We arranged to see each other every Tuesday and Thursday afternoon. I warned him, “You’ll have to answer all my questions, even those that will take you back to past events that are painful. Are you really sure you want to share all that with me?” He agreed enthusiastically. However, the first session turned out to be a disaster. Concerned not to lose the least detail of our conversation, I’d brought a Dictaphone. As soon as I turned it on, my father’s voice was transformed. It became hesitant, too low, almost inaudible. He answered my questions with stock replies or a simple “Yes,” “No,” “It wasn’t quite like that,” or mere grunts. At the end of the day I had no usable information. I told myself we’d never get there. At the next session I decided not to turn on the Dictaphone. And, as if by magic, it loosened his tongue, his normal voice returned. I realized that the Dictaphone, that simple, inoffensive mike, unwittingly suggested to him the idea of a police interrogation. As if in his eyes I’d become a Gestapo officer. Putting technology to one side, I went out and bought some school notebooks, in which I would record our conversations during a whole year of interviews.

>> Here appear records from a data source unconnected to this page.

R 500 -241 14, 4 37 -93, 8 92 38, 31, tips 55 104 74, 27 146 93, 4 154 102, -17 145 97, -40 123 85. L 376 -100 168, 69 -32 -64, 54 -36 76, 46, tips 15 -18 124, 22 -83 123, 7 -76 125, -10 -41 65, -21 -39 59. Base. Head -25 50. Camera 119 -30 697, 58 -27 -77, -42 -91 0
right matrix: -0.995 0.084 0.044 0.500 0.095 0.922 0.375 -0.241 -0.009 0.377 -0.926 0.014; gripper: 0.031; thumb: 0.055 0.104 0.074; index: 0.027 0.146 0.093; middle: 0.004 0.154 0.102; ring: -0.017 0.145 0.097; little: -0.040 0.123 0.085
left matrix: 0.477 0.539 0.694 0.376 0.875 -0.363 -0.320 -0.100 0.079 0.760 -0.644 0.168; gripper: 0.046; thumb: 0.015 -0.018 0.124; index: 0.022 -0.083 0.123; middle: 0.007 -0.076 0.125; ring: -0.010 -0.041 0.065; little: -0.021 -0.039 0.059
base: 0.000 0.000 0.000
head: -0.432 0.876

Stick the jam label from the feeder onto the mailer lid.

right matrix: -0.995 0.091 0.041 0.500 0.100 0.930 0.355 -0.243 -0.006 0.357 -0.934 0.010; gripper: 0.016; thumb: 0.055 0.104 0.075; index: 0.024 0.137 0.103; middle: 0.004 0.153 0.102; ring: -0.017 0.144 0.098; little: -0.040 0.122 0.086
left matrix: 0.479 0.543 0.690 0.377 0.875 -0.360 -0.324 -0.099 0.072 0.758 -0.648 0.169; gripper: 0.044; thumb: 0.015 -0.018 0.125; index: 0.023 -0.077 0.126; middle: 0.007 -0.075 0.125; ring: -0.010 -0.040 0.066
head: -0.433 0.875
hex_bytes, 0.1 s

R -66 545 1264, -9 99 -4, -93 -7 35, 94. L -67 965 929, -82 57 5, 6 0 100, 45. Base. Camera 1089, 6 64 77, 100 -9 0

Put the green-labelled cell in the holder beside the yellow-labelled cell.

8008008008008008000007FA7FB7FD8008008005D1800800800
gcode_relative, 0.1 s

Little by little our relationship changed from father and daughter to that of confidants.
What struck me most in the course of our discussions was his feeling of being responsible for the lives of others and guilt at having survived. They are feelings he has retained throughout his life and which doubtless explains why he continued to forge papers for thirty long years, at the cost of all sorts of sacrifices. For sacrifices there were, and many of them. Financial sacrifices for, in order not to be a ‘mercenary’, he always refused payment for his forged papers, with the result that he was always broke; sacrifices in his relationships, for his double life caused many break-ups—his repeated unexplained absences made his partners think he wasn’t truly involved or was even being unfaithful, and eventually left him; family sacrifices, since long before he married my mother, Leïla, he had two grown-up children by an earlier marriage… I was very little and had just arrived in France when my father introduced me to my half-sister and half-brother. Unfortunately he hadn’t been able to bring up these earlier children, who were thirty years older than me, the way he would have liked. My sister told me that he once disappeared for two years without sending any news, nor even saying goodbye. They often thought he was dead, sometimes that they’d been abandoned. They had no idea that his long silence was aimed at protecting them. Now I could better understand why my father didn’t really like talking about the past. And I realized how fortunate I had been to have a dad, a dad who was there.